Many nonvegans are eager to believe that animal-derived foods can be humane. In a 2000 Zogby America poll of 1,204 U.S. adults, 81 percent of respondents indicated that they’d willingly pay more for eggs from hens kept under better conditions. When individuals who call themselves animal advocates promote a product—whether or not they label it “compassionate” or “humane”—much of the public concludes that the product is virtually cruelty-free. People reasonably (but wrongly) assume, “Animal advocates wouldn’t condone something cruel.” In a July 2006 article on food choices, Washington Post journalist Candy Sagon wrote, “Note to PETA: Don’t worry. I couldn’t live with the guilt. I ended up buying the brown eggs from free-roaming happy hens.” What has happened when people associate PETA with “happy” exploited hens? A piece titled “Meat Eaters Without the Guilt,” by food writer Tamar Haspel, appeared in The Washington Post in August 2006. “Livestock” needn’t suffer, Haspel contended. People “with a concern for animals” can, with a clear conscience, eat the remains of animals who were “treated well.” Thanks to “free-roaming pork,” people “can have the moral high ground and the pork chop.” In reality, only veganism is humane. That’s the message we need to convey.

Endorsing any nonvegan food negates a core principle of animal rights: Other animals are not ours to exploit. “Animal agriculture” violates nonhumans’ most basic moral rights, their rights to life and liberty. “Of course, you still have to kill them,” Haspel says of pigs reared for slaughter. Not to worry. “Even animal rights hard-liner Peter Singer” doesn’t disapprove. As Haspel notes, Singer approves of breeding, rearing and killing animals for food if they have pleasant lives and are killed quickly and painlessly. In other words, give the slave a happy life and, when you choose, end that happy life. Singer believes that enslavement and slaughter can be appropriate for nonhuman animals. How little respect does that indicate? According to Singer, most animals—many mammals and all nonmammals—are, as expressed in his book Practical Ethics, “replaceable.” They “do not qualify for a right to life.” That view certainly isn’t animal rights. But it’s no wonder that Haspel and many other people mistake Singer’s “welfarism” for animal rights. Many groups and individuals call themselves “animal rights” even as they recommend different “husbandry” and slaughter methods. The antithesis of animal rights, “animal agriculture” is deeply speciesist and entirely unjust. Condoning (either explicitly or implicitly) any speciesist exploitation impedes movement toward nonhuman emancipation; it undermines efforts to convince people that nonhuman enslavement is immoral.
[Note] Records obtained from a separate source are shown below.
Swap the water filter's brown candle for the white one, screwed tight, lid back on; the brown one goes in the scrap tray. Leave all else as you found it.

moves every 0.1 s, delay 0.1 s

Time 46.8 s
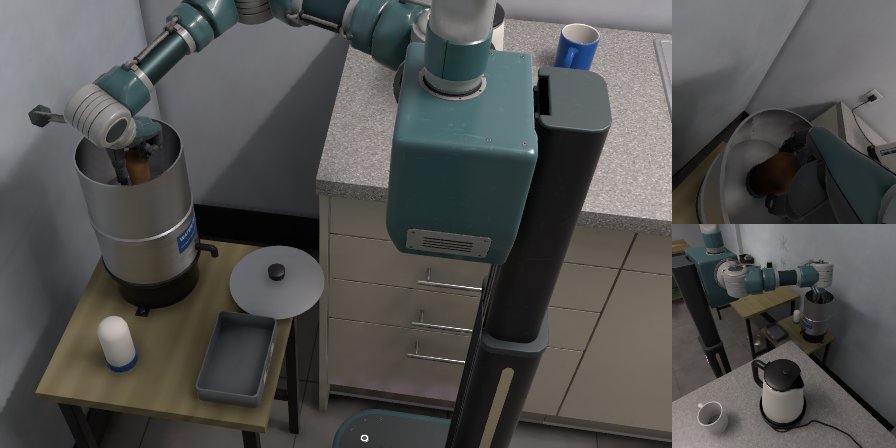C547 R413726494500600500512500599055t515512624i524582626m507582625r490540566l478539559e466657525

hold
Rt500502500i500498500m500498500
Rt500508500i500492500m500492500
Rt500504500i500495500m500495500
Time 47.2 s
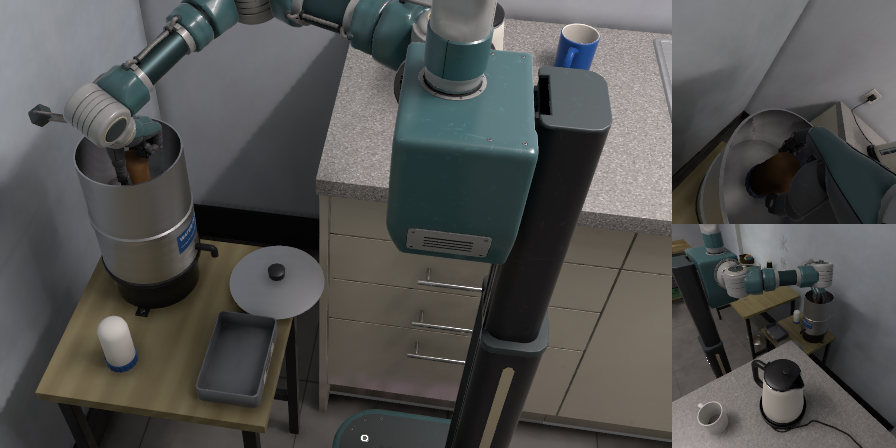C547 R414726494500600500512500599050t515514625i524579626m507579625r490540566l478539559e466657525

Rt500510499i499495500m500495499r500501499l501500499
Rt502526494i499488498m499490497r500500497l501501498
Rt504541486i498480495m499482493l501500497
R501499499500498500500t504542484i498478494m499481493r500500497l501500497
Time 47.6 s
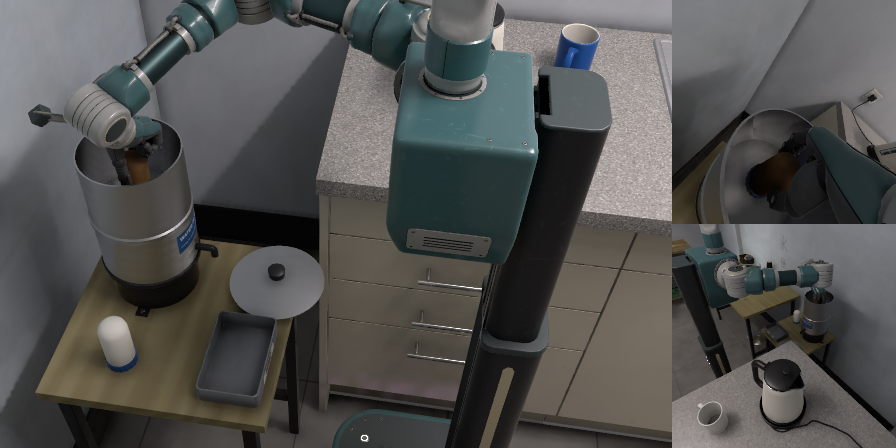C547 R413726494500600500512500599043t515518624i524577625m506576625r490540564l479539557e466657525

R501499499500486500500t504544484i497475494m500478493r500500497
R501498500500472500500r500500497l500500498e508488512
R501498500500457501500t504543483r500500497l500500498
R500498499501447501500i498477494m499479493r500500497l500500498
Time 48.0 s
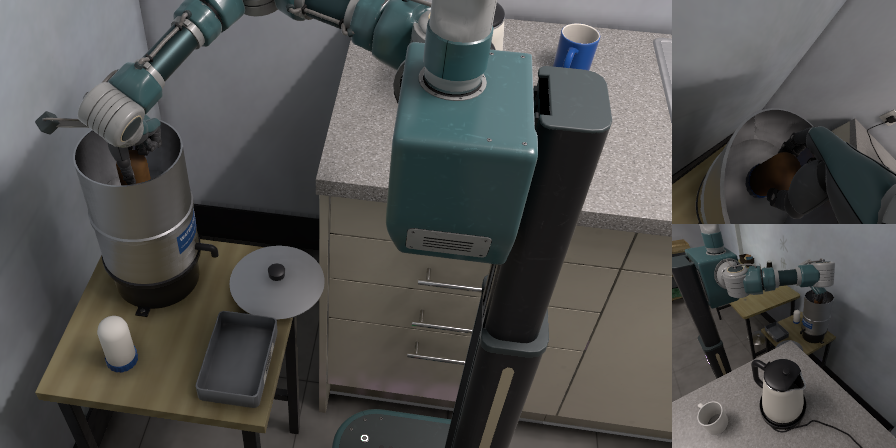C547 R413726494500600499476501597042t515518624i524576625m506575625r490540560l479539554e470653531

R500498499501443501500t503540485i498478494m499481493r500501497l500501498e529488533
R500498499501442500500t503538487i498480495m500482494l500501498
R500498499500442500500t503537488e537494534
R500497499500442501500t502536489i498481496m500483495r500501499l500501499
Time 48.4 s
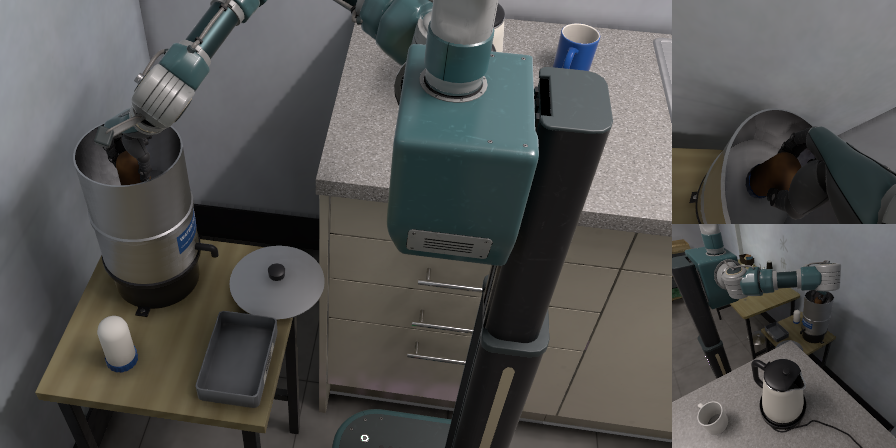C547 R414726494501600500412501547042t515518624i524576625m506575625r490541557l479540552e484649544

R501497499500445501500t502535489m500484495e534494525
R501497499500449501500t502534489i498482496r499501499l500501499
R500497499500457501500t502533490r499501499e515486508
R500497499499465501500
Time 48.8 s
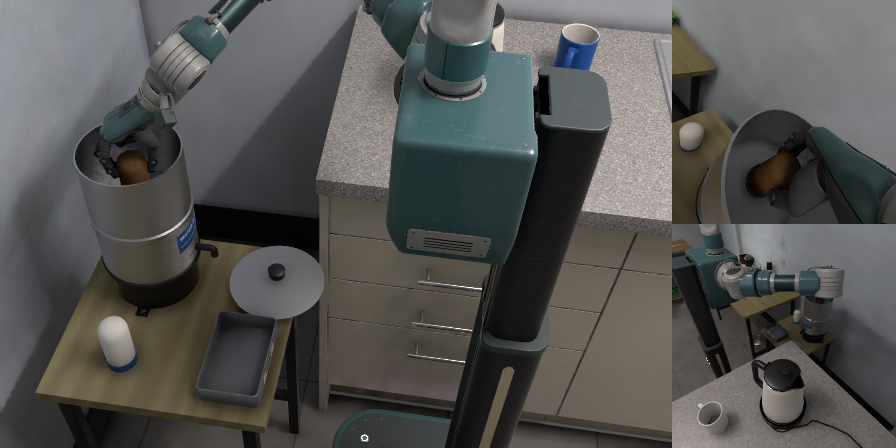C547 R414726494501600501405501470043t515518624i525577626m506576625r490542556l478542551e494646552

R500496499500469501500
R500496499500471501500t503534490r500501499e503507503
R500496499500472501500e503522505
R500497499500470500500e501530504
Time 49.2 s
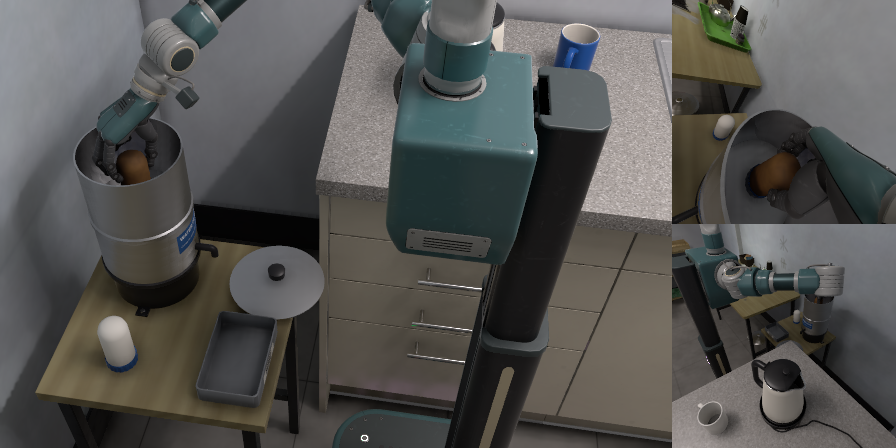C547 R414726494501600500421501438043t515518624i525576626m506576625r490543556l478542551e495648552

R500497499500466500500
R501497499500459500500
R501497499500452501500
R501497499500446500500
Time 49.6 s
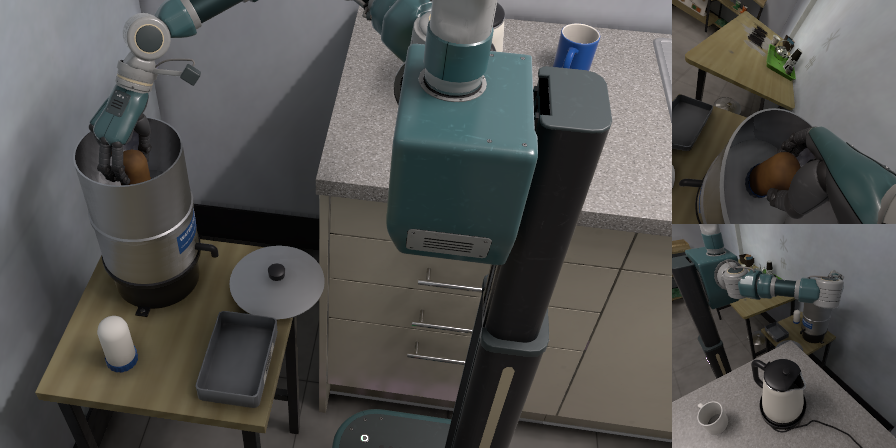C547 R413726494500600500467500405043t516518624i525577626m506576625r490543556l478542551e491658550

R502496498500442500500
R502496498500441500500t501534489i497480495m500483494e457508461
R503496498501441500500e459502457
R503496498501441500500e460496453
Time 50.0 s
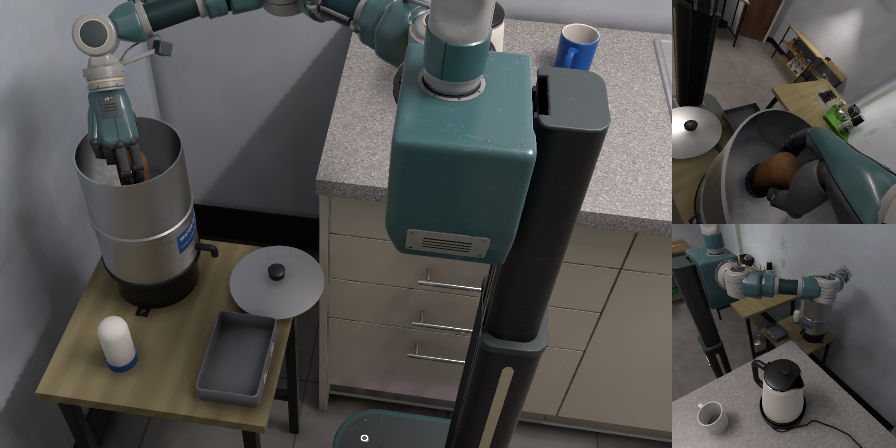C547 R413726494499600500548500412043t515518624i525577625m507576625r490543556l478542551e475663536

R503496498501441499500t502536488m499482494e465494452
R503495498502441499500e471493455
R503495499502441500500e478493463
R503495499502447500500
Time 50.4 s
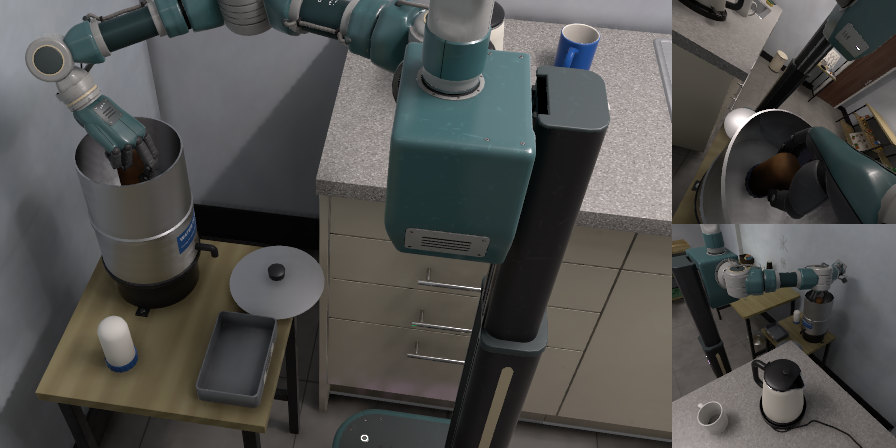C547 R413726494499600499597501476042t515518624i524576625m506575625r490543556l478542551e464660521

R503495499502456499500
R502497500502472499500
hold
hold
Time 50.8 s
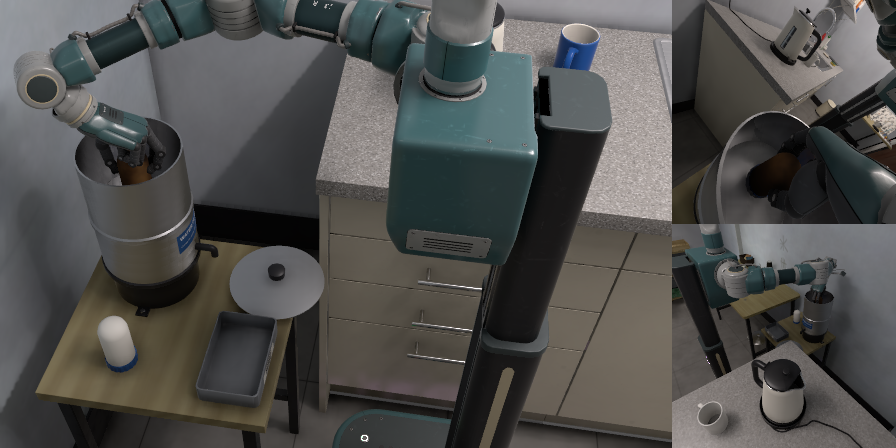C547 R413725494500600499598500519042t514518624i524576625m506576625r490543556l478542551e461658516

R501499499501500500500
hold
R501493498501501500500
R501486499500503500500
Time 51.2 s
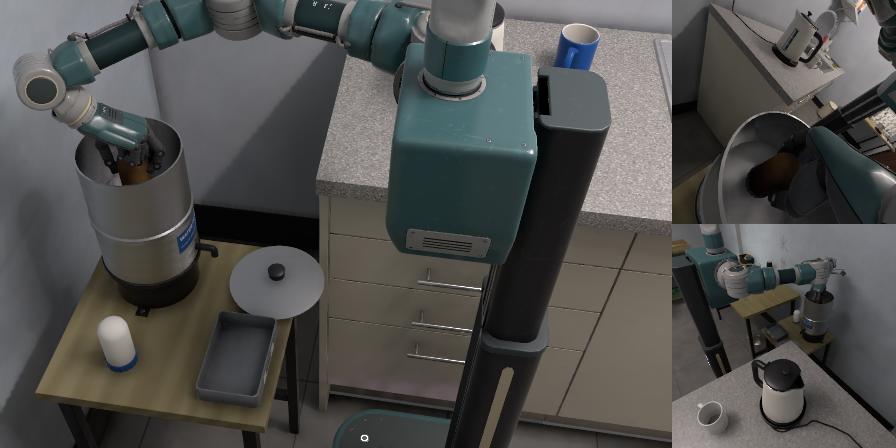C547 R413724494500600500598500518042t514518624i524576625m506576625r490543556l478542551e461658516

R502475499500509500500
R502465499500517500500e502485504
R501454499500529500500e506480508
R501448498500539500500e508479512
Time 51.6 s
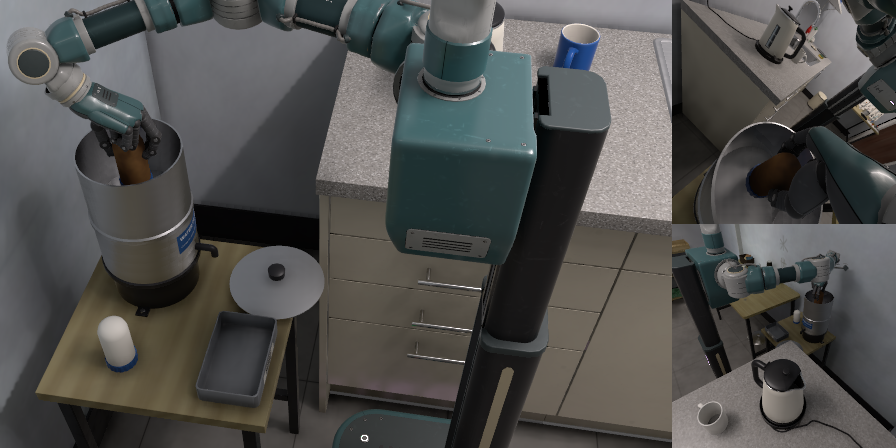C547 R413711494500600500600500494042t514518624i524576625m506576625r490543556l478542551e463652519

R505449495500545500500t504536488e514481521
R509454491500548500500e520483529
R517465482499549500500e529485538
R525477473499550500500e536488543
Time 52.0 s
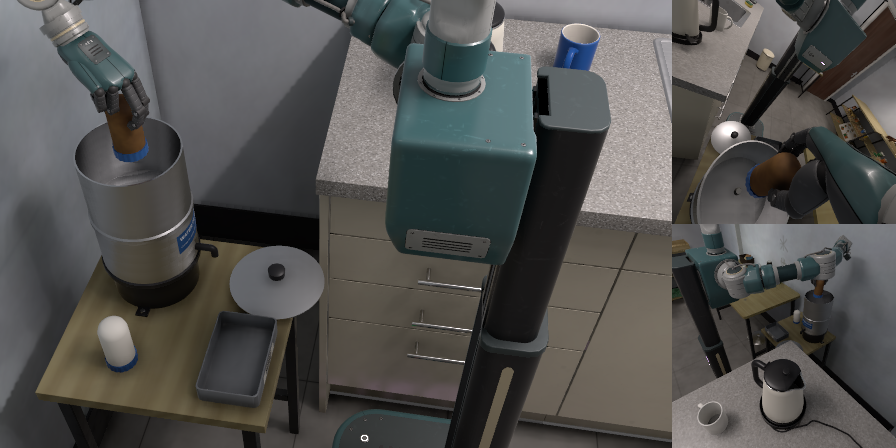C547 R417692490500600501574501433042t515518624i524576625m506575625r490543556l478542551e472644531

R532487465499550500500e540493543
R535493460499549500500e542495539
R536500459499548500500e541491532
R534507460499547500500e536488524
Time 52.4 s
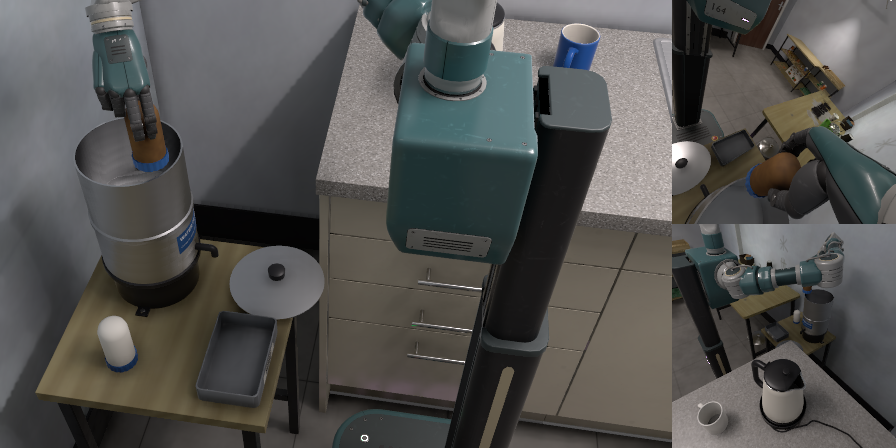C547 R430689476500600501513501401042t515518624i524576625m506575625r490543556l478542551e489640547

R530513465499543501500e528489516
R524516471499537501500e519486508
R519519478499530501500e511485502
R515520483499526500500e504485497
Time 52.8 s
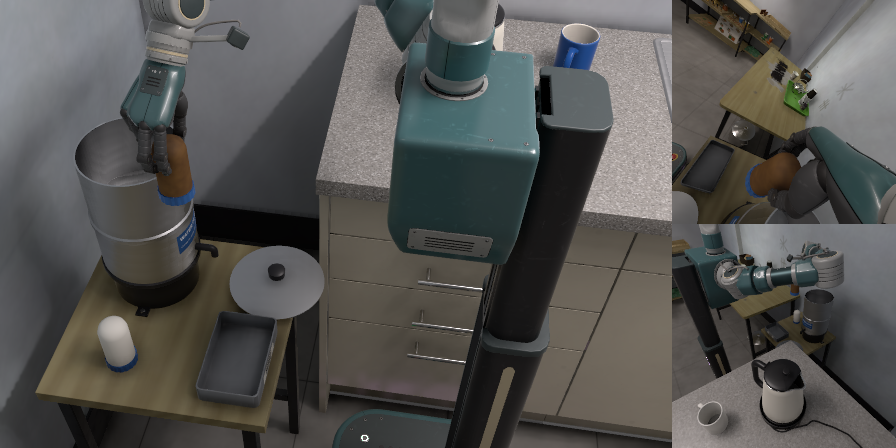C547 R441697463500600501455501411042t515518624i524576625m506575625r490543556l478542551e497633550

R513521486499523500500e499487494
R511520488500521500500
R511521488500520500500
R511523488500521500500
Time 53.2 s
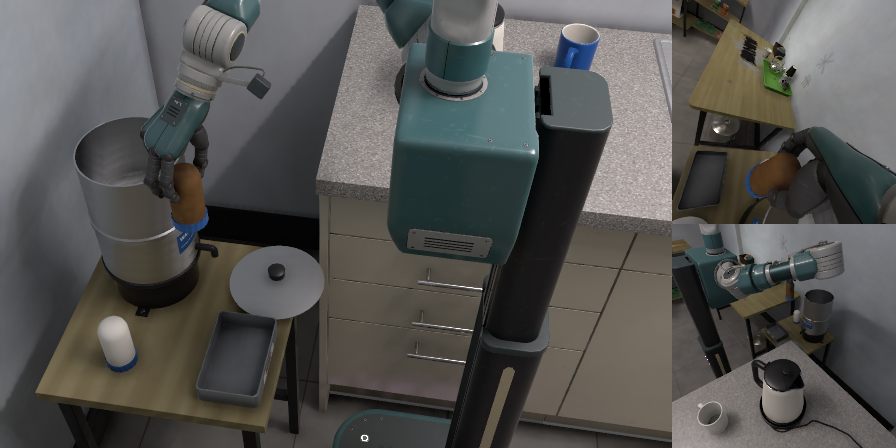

“Welfarists” often accuse animal rights advocates of being insensitive to nonhuman suffering. Nothing could be farther from the truth. Animal rights advocates understand that all food industry captives lack genuine welfare. Animals regarded as dispensers of eggs, milk or flesh are treated accordingly—as things, not persons. With “welfarism” the suffering goes on and on and continues to increase. We need to speak and act in ways that demonstrate and demand full respect for nonhuman animals. Only such respect can maximally reduce, and ultimately end, the massive suffering.

Joan Dunayer is the author of Animal Equality: Language and Liberation (2001) and Speciesism (2004).